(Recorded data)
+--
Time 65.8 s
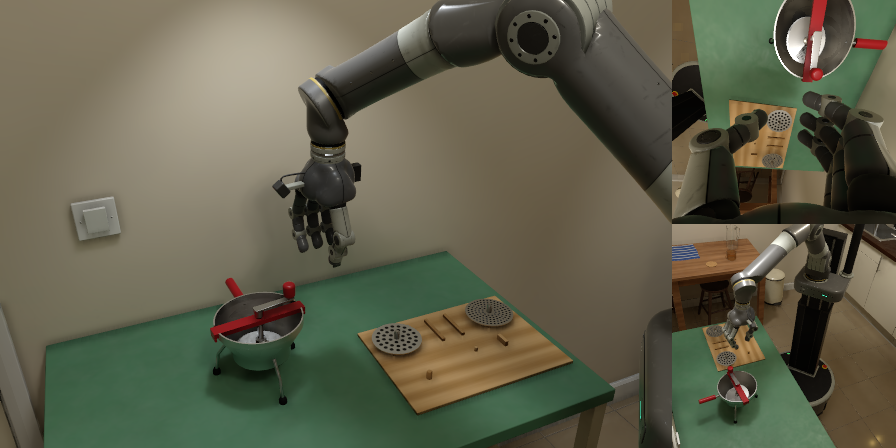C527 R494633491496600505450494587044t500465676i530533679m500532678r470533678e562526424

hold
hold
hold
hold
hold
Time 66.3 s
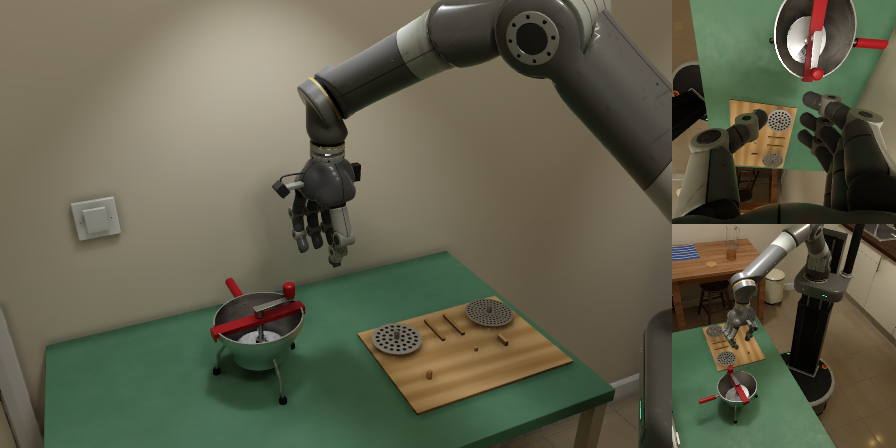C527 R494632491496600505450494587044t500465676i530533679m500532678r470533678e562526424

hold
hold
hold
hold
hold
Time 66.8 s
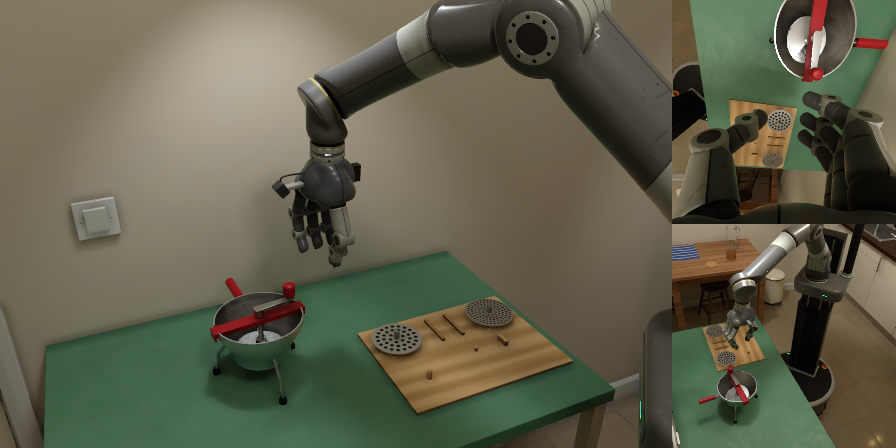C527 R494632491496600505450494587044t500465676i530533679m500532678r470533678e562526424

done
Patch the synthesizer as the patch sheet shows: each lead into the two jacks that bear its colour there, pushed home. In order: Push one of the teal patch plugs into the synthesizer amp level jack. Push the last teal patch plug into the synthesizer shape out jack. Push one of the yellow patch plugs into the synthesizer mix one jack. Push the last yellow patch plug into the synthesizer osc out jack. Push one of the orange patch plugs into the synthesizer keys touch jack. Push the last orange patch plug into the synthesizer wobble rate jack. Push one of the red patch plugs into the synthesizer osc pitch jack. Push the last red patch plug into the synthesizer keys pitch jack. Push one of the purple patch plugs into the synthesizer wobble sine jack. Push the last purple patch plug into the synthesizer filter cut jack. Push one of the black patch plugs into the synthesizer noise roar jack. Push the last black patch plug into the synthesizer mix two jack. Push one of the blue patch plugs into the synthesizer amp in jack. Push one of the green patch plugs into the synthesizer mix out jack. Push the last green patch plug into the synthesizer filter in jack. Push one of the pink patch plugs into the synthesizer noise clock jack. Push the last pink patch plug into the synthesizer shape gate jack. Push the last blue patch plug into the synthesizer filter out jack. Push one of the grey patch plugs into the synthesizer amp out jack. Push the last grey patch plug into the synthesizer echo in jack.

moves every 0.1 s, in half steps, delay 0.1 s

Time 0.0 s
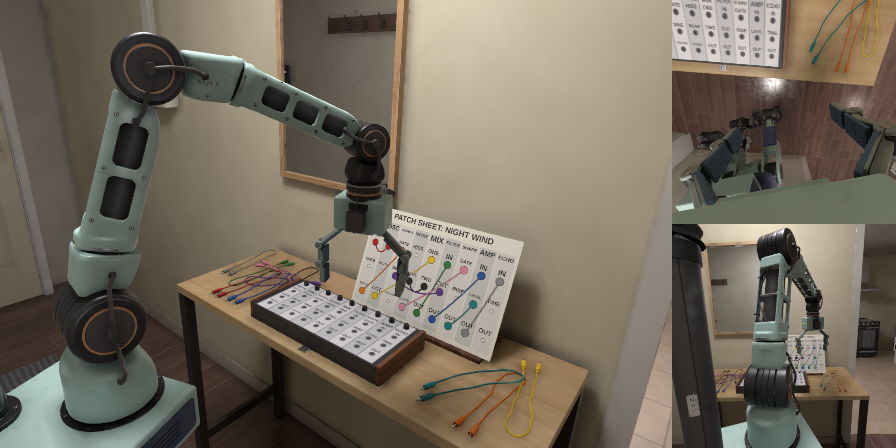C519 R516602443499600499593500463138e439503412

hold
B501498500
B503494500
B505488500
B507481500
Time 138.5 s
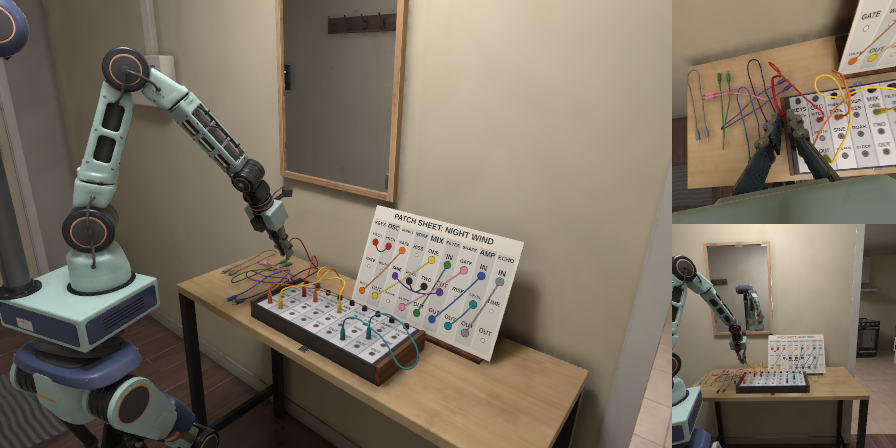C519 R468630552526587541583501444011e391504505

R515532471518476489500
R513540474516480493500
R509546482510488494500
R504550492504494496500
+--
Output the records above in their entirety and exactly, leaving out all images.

Time 65.8 s
C527 R494633491496600505450494587044t500465676i530533679m500532678r470533678e562526424

hold
hold
hold
hold
hold
Time 66.3 s
C527 R494632491496600505450494587044t500465676i530533679m500532678r470533678e562526424

hold
hold
hold
hold
hold
Time 66.8 s
C527 R494632491496600505450494587044t500465676i530533679m500532678r470533678e562526424

done
Patch the synthesizer as the patch sheet shows: each lead into the two jacks that bear its colour there, pushed home. In order: Push one of the teal patch plugs into the synthesizer amp level jack. Push the last teal patch plug into the synthesizer shape out jack. Push one of the yellow patch plugs into the synthesizer mix one jack. Push the last yellow patch plug into the synthesizer osc out jack. Push one of the orange patch plugs into the synthesizer keys touch jack. Push the last orange patch plug into the synthesizer wobble rate jack. Push one of the red patch plugs into the synthesizer osc pitch jack. Push the last red patch plug into the synthesizer keys pitch jack. Push one of the purple patch plugs into the synthesizer wobble sine jack. Push the last purple patch plug into the synthesizer filter cut jack. Push one of the black patch plugs into the synthesizer noise roar jack. Push the last black patch plug into the synthesizer mix two jack. Push one of the blue patch plugs into the synthesizer amp in jack. Push one of the green patch plugs into the synthesizer mix out jack. Push the last green patch plug into the synthesizer filter in jack. Push one of the pink patch plugs into the synthesizer noise clock jack. Push the last pink patch plug into the synthesizer shape gate jack. Push the last blue patch plug into the synthesizer filter out jack. Push one of the grey patch plugs into the synthesizer amp out jack. Push the last grey patch plug into the synthesizer echo in jack.

moves every 0.1 s, in half steps, delay 0.1 s

Time 0.0 s
C519 R516602443499600499593500463138e439503412

hold
B501498500
B503494500
B505488500
B507481500
Time 138.5 s
C519 R468630552526587541583501444011e391504505

R515532471518476489500
R513540474516480493500
R509546482510488494500
R504550492504494496500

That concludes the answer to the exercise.